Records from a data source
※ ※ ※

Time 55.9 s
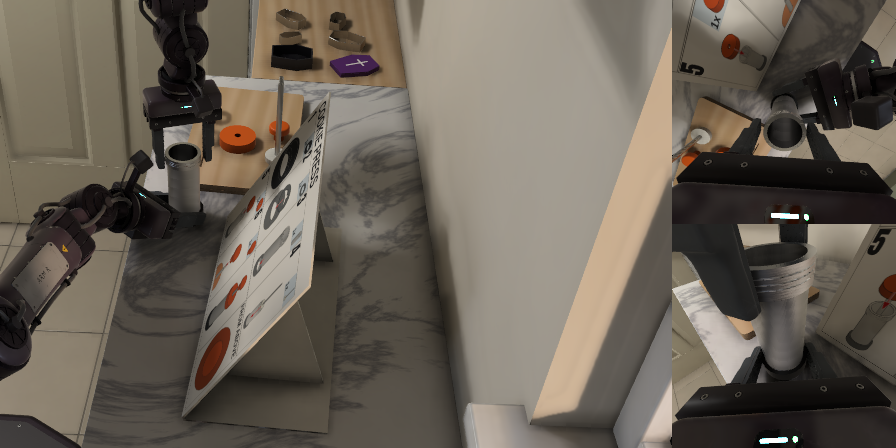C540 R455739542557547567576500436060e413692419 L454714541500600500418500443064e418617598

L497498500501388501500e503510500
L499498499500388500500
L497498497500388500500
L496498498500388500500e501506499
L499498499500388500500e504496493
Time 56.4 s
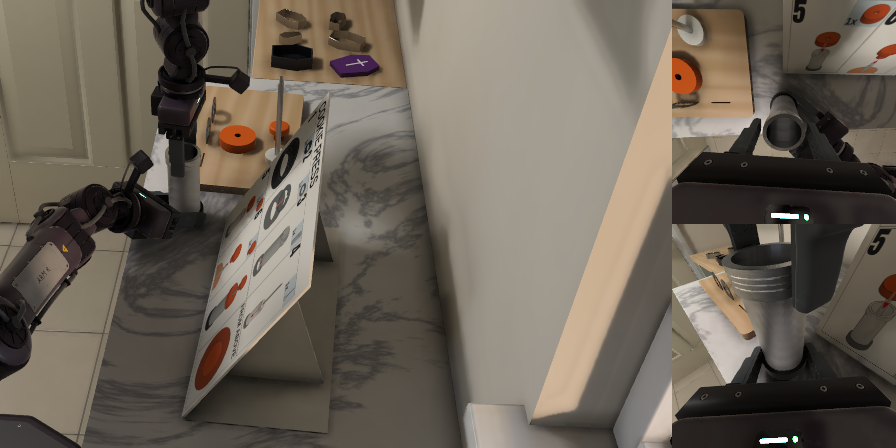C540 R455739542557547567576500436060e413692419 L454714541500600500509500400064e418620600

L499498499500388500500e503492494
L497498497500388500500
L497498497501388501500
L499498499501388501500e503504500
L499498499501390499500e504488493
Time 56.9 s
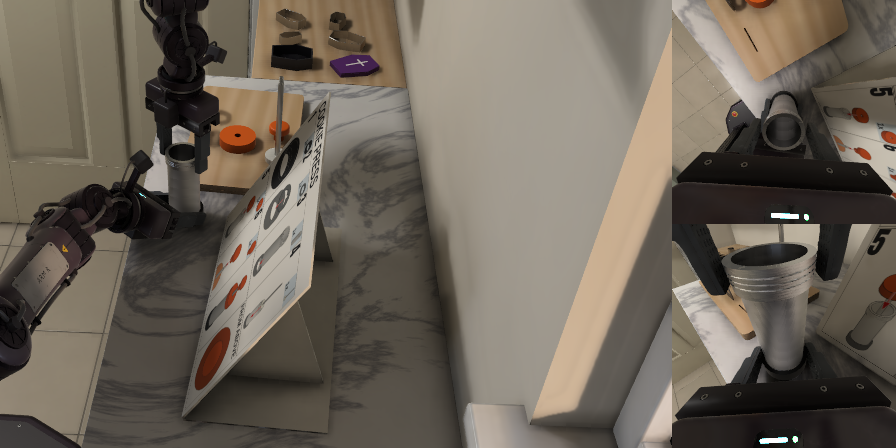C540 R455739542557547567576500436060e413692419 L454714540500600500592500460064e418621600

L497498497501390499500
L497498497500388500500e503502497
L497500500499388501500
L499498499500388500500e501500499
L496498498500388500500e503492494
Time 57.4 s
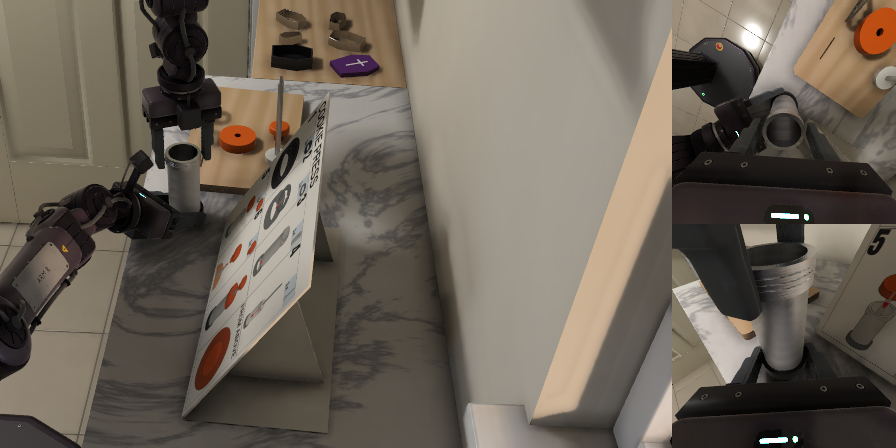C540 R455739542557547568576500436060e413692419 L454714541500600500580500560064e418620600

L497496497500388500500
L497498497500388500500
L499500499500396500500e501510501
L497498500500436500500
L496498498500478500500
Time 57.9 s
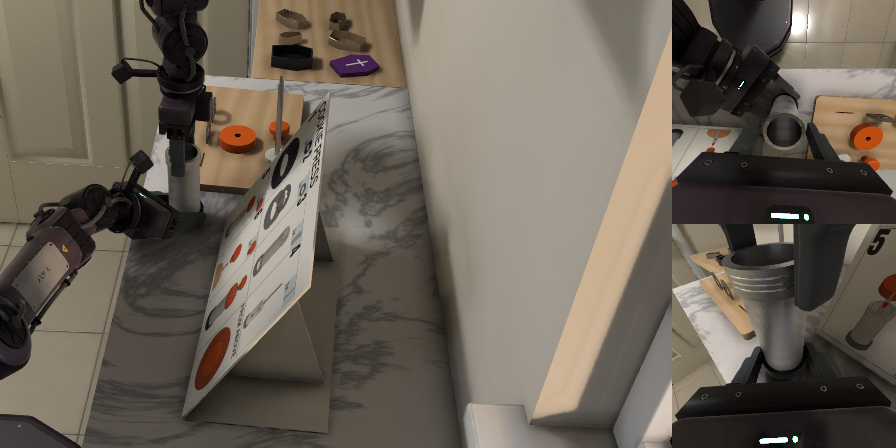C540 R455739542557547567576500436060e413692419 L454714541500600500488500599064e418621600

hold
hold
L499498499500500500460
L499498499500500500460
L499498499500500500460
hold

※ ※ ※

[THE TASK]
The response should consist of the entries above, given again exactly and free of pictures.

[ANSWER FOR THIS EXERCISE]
Time 55.9 s
C540 R455739542557547567576500436060e413692419 L454714541500600500418500443064e418617598

L497498500501388501500e503510500
L499498499500388500500
L497498497500388500500
L496498498500388500500e501506499
L499498499500388500500e504496493
Time 56.4 s
C540 R455739542557547567576500436060e413692419 L454714541500600500509500400064e418620600

L499498499500388500500e503492494
L497498497500388500500
L497498497501388501500
L499498499501388501500e503504500
L499498499501390499500e504488493
Time 56.9 s
C540 R455739542557547567576500436060e413692419 L454714540500600500592500460064e418621600

L497498497501390499500
L497498497500388500500e503502497
L497500500499388501500
L499498499500388500500e501500499
L496498498500388500500e503492494
Time 57.4 s
C540 R455739542557547568576500436060e413692419 L454714541500600500580500560064e418620600

L497496497500388500500
L497498497500388500500
L499500499500396500500e501510501
L497498500500436500500
L496498498500478500500
Time 57.9 s
C540 R455739542557547567576500436060e413692419 L454714541500600500488500599064e418621600

hold
hold
L499498499500500500460
L499498499500500500460
L499498499500500500460
hold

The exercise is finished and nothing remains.